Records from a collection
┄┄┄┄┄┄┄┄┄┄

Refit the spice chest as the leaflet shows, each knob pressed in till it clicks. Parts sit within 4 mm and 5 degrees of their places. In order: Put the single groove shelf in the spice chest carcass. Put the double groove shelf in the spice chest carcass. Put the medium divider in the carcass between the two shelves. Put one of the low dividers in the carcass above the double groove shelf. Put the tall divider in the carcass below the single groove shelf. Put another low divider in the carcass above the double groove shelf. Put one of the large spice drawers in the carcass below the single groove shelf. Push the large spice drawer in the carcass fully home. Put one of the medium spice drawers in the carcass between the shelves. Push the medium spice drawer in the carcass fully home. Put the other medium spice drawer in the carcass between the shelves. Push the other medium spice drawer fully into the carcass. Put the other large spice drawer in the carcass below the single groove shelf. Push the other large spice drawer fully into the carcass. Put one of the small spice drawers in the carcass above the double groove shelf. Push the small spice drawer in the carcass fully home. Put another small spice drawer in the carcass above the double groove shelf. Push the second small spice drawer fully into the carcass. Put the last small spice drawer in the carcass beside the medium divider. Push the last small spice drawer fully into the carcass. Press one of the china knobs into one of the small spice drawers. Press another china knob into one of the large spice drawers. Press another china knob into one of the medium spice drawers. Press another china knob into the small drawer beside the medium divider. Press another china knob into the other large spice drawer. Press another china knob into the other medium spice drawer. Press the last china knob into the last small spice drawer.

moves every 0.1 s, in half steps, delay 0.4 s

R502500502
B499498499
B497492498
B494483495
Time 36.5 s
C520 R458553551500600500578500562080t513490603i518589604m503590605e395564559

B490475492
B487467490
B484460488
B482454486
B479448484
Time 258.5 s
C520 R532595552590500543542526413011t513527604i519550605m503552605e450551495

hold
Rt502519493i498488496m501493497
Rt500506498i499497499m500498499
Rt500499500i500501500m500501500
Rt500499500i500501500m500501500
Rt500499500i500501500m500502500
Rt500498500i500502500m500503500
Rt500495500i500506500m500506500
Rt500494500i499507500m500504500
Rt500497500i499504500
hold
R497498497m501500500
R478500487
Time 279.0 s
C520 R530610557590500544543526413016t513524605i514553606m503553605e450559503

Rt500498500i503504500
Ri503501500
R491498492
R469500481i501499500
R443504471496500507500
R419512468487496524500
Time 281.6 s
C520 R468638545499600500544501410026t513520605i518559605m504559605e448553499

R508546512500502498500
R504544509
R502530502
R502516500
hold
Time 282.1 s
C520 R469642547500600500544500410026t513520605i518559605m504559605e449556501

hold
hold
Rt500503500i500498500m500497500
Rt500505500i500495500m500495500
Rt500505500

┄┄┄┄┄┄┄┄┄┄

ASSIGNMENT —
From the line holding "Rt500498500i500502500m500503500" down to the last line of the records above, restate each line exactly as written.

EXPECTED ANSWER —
Rt500498500i500502500m500503500
Rt500495500i500506500m500506500
Rt500494500i499507500m500504500
Rt500497500i499504500
hold
R497498497m501500500
R478500487
Time 279.0 s
C520 R530610557590500544543526413016t513524605i514553606m503553605e450559503

Rt500498500i503504500
Ri503501500
R491498492
R469500481i501499500
R443504471496500507500
R419512468487496524500
Time 281.6 s
C520 R468638545499600500544501410026t513520605i518559605m504559605e448553499

R508546512500502498500
R504544509
R502530502
R502516500
hold
Time 282.1 s
C520 R469642547500600500544500410026t513520605i518559605m504559605e449556501

hold
hold
Rt500503500i500498500m500497500
Rt500505500i500495500m500495500
Rt500505500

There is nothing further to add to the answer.